In part because I asked him, Sepherosa Ziehau benchmarked 10G ix(4) with 2 ports on DragonFly. The results? Good, both for bandwidth and for CPU usage.
A recent commit from Sepherosa Ziehau has a 5% improvement in the number of network connections per second a x86_64 machine can accept. He’s also reducing the number of IPIs during network activity. If this seems somewhat esoteric, it’s because network speeds are getting so fast that the benefits come from reducing the accompanying CPU load.
Sascha Wildner updated the time zone database on DragonFly to tzdata2014a. The odd thing isn’t that update – Sascha updates like clockwork, haha! – but the release notes. Apparently Even Microsoft is starting to support time zone names, sorta, finally.
If you’re on DragonFly 3.7, you will need to build world before building the kernel again if you are updating to some point in the last 24 hours. Sascha Wildner points out the related commit.

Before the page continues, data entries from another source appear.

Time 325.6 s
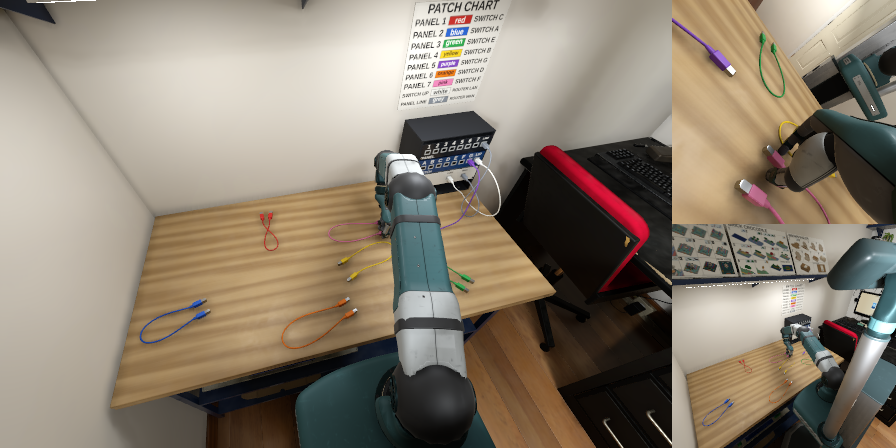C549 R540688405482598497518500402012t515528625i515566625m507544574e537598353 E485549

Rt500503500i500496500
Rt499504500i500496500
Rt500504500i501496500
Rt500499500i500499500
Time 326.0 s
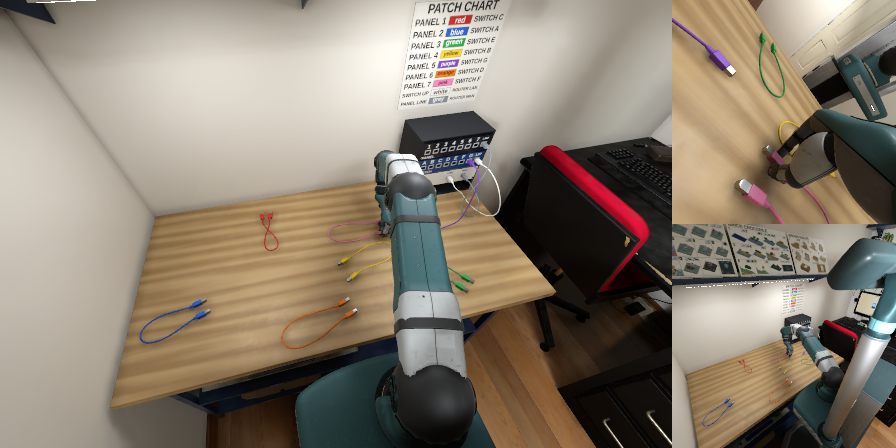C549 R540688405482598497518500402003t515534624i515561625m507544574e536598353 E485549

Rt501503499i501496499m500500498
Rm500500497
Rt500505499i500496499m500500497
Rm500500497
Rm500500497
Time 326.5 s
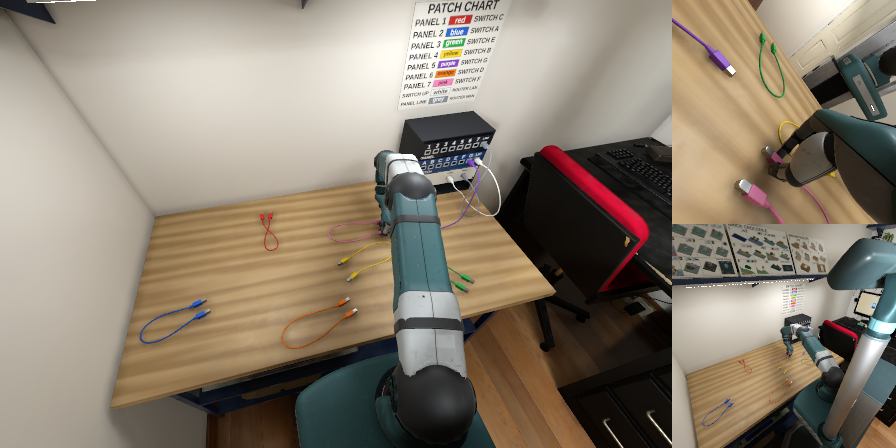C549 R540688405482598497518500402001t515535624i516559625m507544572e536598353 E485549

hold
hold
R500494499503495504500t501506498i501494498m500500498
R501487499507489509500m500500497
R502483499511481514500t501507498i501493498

Poudriere is the tool for building all of ports/dports, and Michael W. Lucas has written up his experience using it to build a custom ports set. He’s doing on FreeBSD, but if you ignore the geom-specific parts, it should generally apply to DragonFly.

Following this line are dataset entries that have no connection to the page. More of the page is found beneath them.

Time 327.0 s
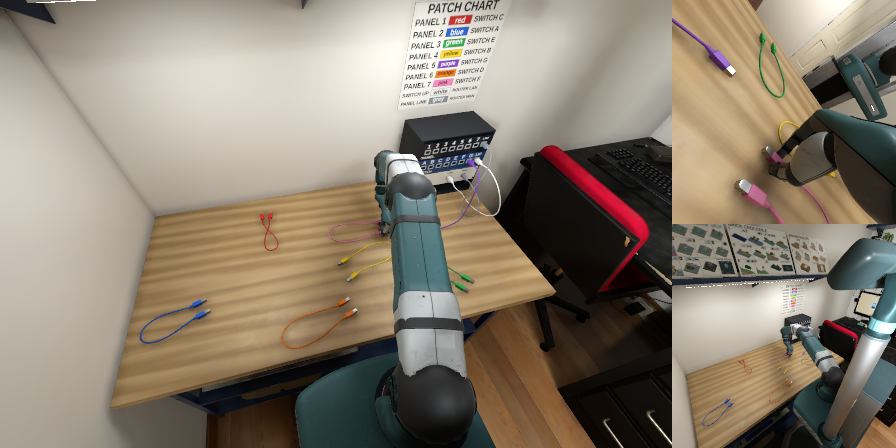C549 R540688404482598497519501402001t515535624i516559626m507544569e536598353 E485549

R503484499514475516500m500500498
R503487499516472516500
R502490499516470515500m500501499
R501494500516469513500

DragonFly has moved from the old USB stack to USB4BSD by default. That means:
- If you are already using USB4BSD, you will want to remove WANT_USB4BSD from your kernel config.
- If you have trouble, switch back to the old USB.
- There’s some drivers that are not yet converted; help with them would be appreciated.
- A full kernel/world build and ‘make upgrade’ will be needed in either case.
Sascha Wildner’s announcement email has all the gory details, including the kernel config changes to move back to the old USB setup. This is of course in master; 3.6 users are unaffected.
Hammer’s ability to stream to remote disks is great, but what if you have storage that uses some other file system? Antonio Huete Jimenez put together a shell script that will dump out the contents of a Hammer PFS, for upload to whatever. Read the README for the details.
If you are upgrading packages on your DragonFly 3.6 system, and you have docbook installed, there’s an extra step needed because of the moving around of several docbook packages. If you don’t have docbook installed – nothing to see here.
I followed up with Google on why DragonFly isn’t in Summer of Code this year. It is exactly as I suspected: they want to get new organizations in. DragonFly’s been doing it for 6 years, so they are picking new orgs over returning ones. This is apparently the same reason NetBSD isn’t in this year, either.
(Honestly, I can use the break.)
Sascha Wildner has updated arcmsr(4), which brings in support for the Areca ARC1214, ARC1224, ARC1264, ARC1284, and ARC1883 models, from FreeBSD. Please test if you have the appropriate hardware.
bugs.dragonflybsd.org, the bug reporting site for DragonFly, uses Redmine. It’s been updated and now can take OpenID for your login.
If you’re using the i915 driver for xorg, and xorg dies with a “No monitor specified for screen” error, there’s a config change to fix that, or you can just update.